The next figure shows that if we truncated the children of the sum node to a disjoint support, we get the correct mode.

model = ProbabilisticCircuit()
s1 = SumUnit(probabilistic_circuit = model)
s1.add_subcircuit(leaf(TruncatedGaussianDistribution(x, open_closed(-np.inf, 0.5).simple_sets[0], 0, 0.5), model), np.log(0.1))
s1.add_subcircuit(leaf(TruncatedGaussianDistribution(x, open(0.5, np.inf).simple_sets[0], 1, 2), model), np.log(0.9))

fig = go.Figure(model.plot(), model.plotly_layout())
fig.show()

Limitations#

While circuits are a great and wonderful tool to represent complex probability distributions, they have their limitations. One of the limitations comes from the sum units. Sum Units can be interpreted as latent variables.

Theorem 6 (Latent Variable Interpretation)

A sum unit $n$ can be interpreted as a latent symbolic variable. The domain of the variable are the children of the sum unit. The probabilities of the sum unit are given by

\[ p(c) = \theta_{c, n}. \]

Since sum units are convex, i. e. $\sum_{c \in ch(n)} \theta_{n,c} = 1$ and $\forall c \in ch(n), \theta_{n,c} \geq 0$, the sum unit can be interpreted as a latent variable. When performing inference, the latent variables are marginalized.

In Theorem 6, we see that the sum unit can be interpreted as a discrete latent variable. Whenever we would use a sum unit with a continuous latent variable, or a discrete latent variable with infinite components, inference would require marginalizing the latent variable which results in intractable integrals.

The second limitation comes from decomposability. A typical approach to modern computational graphs is heavy use of linear algebra. This is not possible with decomposable product units. Consider a linear transformation

\[\begin{split} f(x, y) = \begin{pmatrix} 1 & 2 \\ 3 & 4 \end{pmatrix} \begin{pmatrix} x \\ y \end{pmatrix}. \end{split}\]

The probability distributions would then be expressed over the transformed variables and require us to use a change of variables here.

\[\begin{align*} x_{new} &= x + 2y &y_{new} &= 3x + 4y\\ x &= x_{new} - 2y &y &= -\frac{3}{2}x_{new} + 2y_{new}. \end{align*}\]

When one would perform inference on these, one is still interested in the original variables $x$ and $y$. Performing an integral over the transformed variables would require the use of the Jacobian of the transformation and integrate over it, which is intractable for all interesting transformations.

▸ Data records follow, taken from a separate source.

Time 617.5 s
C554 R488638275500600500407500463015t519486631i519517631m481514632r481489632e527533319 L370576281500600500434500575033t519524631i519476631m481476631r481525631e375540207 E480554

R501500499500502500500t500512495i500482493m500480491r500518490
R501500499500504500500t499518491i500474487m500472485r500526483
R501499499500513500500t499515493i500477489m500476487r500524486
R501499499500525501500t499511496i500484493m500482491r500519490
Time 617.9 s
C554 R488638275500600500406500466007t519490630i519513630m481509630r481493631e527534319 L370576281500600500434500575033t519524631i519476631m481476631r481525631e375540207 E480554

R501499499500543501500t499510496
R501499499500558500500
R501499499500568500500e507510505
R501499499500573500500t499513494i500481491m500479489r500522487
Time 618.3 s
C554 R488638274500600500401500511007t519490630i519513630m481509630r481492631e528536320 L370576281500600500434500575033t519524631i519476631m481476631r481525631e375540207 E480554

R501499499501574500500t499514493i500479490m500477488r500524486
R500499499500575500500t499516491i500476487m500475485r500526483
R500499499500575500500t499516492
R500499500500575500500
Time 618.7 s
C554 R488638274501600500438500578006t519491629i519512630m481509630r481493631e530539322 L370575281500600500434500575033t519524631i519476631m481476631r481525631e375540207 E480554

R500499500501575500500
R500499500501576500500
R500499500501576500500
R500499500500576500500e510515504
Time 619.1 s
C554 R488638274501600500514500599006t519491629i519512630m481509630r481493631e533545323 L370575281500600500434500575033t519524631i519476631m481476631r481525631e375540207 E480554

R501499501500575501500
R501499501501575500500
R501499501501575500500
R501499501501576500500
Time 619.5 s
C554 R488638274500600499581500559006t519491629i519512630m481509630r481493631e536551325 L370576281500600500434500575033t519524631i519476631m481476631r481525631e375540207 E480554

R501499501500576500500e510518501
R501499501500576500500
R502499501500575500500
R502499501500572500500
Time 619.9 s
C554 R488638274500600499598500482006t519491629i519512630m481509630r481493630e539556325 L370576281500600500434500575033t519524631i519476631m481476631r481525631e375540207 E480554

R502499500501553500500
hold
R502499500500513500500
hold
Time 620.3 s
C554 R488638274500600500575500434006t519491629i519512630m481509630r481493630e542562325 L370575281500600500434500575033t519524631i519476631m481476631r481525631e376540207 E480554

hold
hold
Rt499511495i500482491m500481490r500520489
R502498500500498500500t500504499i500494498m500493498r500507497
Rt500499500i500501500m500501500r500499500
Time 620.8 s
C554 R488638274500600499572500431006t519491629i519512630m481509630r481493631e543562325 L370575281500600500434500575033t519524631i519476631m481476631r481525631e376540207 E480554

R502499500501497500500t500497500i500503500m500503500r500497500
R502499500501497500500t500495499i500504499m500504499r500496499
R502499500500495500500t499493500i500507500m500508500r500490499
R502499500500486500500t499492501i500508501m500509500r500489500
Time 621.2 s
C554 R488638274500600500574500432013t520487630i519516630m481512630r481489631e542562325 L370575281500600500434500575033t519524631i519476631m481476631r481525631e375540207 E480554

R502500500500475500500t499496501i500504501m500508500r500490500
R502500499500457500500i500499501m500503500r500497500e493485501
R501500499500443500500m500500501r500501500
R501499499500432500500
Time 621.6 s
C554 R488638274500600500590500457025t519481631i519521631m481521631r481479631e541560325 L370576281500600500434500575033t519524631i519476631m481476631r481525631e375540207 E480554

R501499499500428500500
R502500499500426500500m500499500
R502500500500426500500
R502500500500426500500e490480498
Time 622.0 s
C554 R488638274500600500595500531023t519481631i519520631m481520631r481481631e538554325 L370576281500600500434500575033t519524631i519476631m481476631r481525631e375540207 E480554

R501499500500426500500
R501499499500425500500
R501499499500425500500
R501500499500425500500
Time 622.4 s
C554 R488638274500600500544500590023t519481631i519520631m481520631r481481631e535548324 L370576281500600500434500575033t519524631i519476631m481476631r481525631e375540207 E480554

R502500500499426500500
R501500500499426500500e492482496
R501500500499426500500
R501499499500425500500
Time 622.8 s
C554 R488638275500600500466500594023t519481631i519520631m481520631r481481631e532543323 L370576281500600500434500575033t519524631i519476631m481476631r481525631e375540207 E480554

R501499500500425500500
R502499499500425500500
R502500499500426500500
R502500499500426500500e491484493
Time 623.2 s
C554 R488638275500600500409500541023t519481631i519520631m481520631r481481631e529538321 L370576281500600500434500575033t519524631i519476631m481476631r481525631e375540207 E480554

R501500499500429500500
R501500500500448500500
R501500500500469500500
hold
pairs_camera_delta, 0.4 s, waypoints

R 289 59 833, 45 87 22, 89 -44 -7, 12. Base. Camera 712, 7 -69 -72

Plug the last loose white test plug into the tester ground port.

This behaviour of the probability and the change of variables is the last theorem we will discuss (which I didn’t tell you yet since it is rather complicated).

Theorem 7 (Change of Variables)

Let $X = (X_1, \dots, X_d)$ have a joint density $p_x$. Let $g: \mathbb{R}^d \rightarrow \mathbb{R}^d$ be continuously differentiable and injective, with non vanishing Jacobian $J_g$. Then $Y = g(X)$ has density

\[\begin{align*} p_Y(y) = \begin{cases} p_x(g^{-1}(y) \cdot |J_{g^{-1}}(y)|) & \text{if y is in the range of g} \\ 0 & \text{otherwise} \end{cases} \end{align*}\]

[Hen20]

Normalizing Flows#

Normalizing flows are a way to overcome the limitations of probabilistic circuits at the price of tractable inference. Informally, a normalizing flow consists of an easy, usually fully factorized gaussian latent distribution, and a series of invertible and differentiable transformations that transform the latent distribution into the target distribution.

One can imagine this like a portal from the real world to a different world where things are easier to calculate. However, the portal is not free and requires the calculation of the Jacobian of the transformation.

Hence, integration is not possible in the real world, and the integral approximation Monte Carlo Estimate is used to evaluate the integral.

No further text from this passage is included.